Le Pavillon

Un repas entre amis. Une vieille demeure, cadeau d'un armateur à sa maitresse, fin XIXe – du moins est-ce ce qui se raconte –, Storytelling. Le plancher des appartements de style néo-Louis XIII craque dans une ambiance feutrée tandis que dans nos verres coule une autre histoire, celle d'une vigne posée sur une veine de granite au sud de la Loire.

Le Pavillon

Dans quel réel sommes-nous ? Aujourd'hui les champs ont disparus et la demeure se trouve flanquée de concessions automobile. Le lieu-dit ne dit plus rien, il est devenu une zone. Que cherchent à faire ce vigneron et ce chef cuisinier ce soir, sinon nous raconter leurs souvenirs ?

À moins qu'ils ne soient que les passeurs inconscients d'une mémoire qui les traverse. À quelle distance suis-je de l'instant présent, et ces histoires m'en éloignent-elles ou ne sont-elles là au contraire que pour m'approcher d'une certaine vérité ?

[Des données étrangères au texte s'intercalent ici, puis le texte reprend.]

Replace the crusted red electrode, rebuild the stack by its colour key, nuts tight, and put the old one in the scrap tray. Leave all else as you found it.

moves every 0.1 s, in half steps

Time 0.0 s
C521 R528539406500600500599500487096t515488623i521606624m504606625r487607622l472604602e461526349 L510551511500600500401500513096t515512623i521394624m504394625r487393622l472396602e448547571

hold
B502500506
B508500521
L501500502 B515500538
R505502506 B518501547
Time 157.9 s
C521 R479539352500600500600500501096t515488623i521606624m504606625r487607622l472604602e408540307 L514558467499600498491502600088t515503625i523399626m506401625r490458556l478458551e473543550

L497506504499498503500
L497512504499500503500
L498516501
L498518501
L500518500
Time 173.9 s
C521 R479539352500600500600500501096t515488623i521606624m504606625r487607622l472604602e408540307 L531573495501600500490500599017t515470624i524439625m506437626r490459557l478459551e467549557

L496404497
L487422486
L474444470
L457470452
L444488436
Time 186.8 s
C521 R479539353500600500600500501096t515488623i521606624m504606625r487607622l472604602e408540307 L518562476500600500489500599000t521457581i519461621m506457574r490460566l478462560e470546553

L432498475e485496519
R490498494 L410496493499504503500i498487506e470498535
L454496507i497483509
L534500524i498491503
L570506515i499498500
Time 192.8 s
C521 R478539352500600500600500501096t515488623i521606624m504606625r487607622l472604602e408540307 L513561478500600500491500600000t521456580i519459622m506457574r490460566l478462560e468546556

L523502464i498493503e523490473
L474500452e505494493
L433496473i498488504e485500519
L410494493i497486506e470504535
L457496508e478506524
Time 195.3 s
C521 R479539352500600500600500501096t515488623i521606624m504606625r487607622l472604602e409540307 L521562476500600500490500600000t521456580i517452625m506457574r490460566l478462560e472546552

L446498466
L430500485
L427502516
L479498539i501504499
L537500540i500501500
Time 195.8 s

Un texte, l'objet photographique, résonne en moi depuis quelques temps. Il y est question de distance vis-à-vis du réel, de tension entre le réel représenté et celui de l'objet qui le figure : l'image. Depuis cette lecture, je ne cesse de mesurer cette distance dans les photos que je sonde et celles que je prends. Les bonnes images ne sont pas celles qui montrent le réel au premier degré mais celles qui réussissent à le mettre à distance.

Le Pavillon

L'article donne trois illustrations du propos et je me plais à en dénombrer d'autres encore :

  1. les traitements façon Instagram sont sans doute les plus flagrants (les images de mon billet sont en l'occurrence passées aux filtres de Pixlr-o-matic) ;
  2. les multiples variations de tirages noir & blanc, tels ceux du manifique Far East de Siegfried que je viens d'emprunter, ou ceux de Paris Journal de Depardon (que j'emprunte pour la 4 ou 5e fois ! ce bouquin me fascine), ou encore ceux de Jean-Lou Sieff dans Demain le temps sera plus vieux, et puis quasiment tous les noirs & blancs bien fichus à vrai dire !
  3. le choix d'une focale grand-angle extrême, voire d'un fish-eye, et la netteté absolue que cela génère ;
  4. la faible profondeur de champ, le flou (la mode préfère le mot bokeh, moi je déteste ce mot à la sonorité sans rapport avec ce qu'il désigne. Flou. Prononcez lentement ce mot.)